Wednesday, October 3, 2007

Stephen Shore on the diptych


Stephen Shore in his small but perfectly formed artist's book WITNESS NUMBER ONE comments. "...the form of the book adds one element...to the subject, which is the relationship of the pictures to each other...A simple example is the diptych and why there are very few uninteresting diptychs...You can take two ordinary pictures and put them side by side as a diptych and...improve them both." So here is another, made in China.

3 comments:

doonster said...

I'm not sure if that is the enduring effect of dityochs or not.

On the one hand, as viewer, there there is an assumption that a deeper/broader meaning is implied. this leads to longer contemplation.

If no such meaning is implicit (i.e. the artist just bolts together 2 images) time is wasted or the viewer drops the whole idea as meaningless.

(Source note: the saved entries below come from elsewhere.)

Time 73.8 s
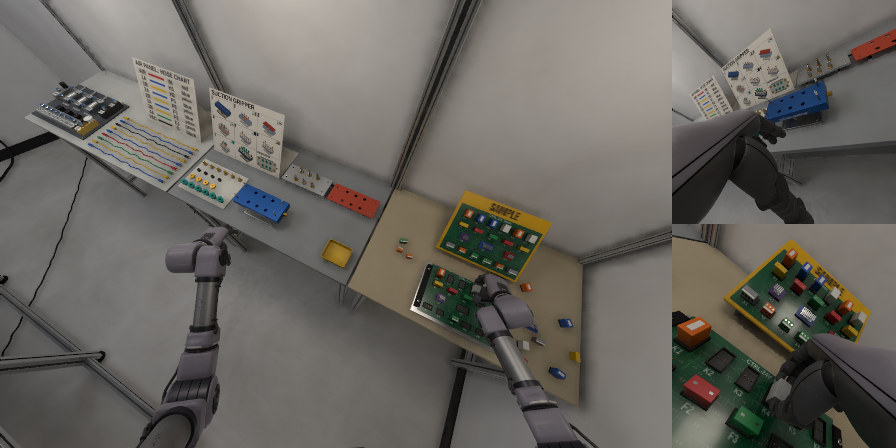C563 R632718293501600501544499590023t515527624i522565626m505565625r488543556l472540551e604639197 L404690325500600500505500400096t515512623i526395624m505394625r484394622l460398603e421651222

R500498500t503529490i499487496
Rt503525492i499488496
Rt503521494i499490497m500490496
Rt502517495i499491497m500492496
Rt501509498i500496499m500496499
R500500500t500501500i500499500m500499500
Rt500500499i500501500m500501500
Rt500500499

I like to think along the former lines: there is implies meaning, earranting my further attention. If, over aseries, I start to "get" the idea, I linger. If not, I lean towards the latter lidea (no meaning implied) and move on quickly.

Does any of that make sense??

doonster said...

Crikey, that was rubbish - excuse the poor typing.

Beattie's Book Blog said...

Thnks Harvey, great images, we must have a coffee and a catch-up so I can hear more about this journey of yours.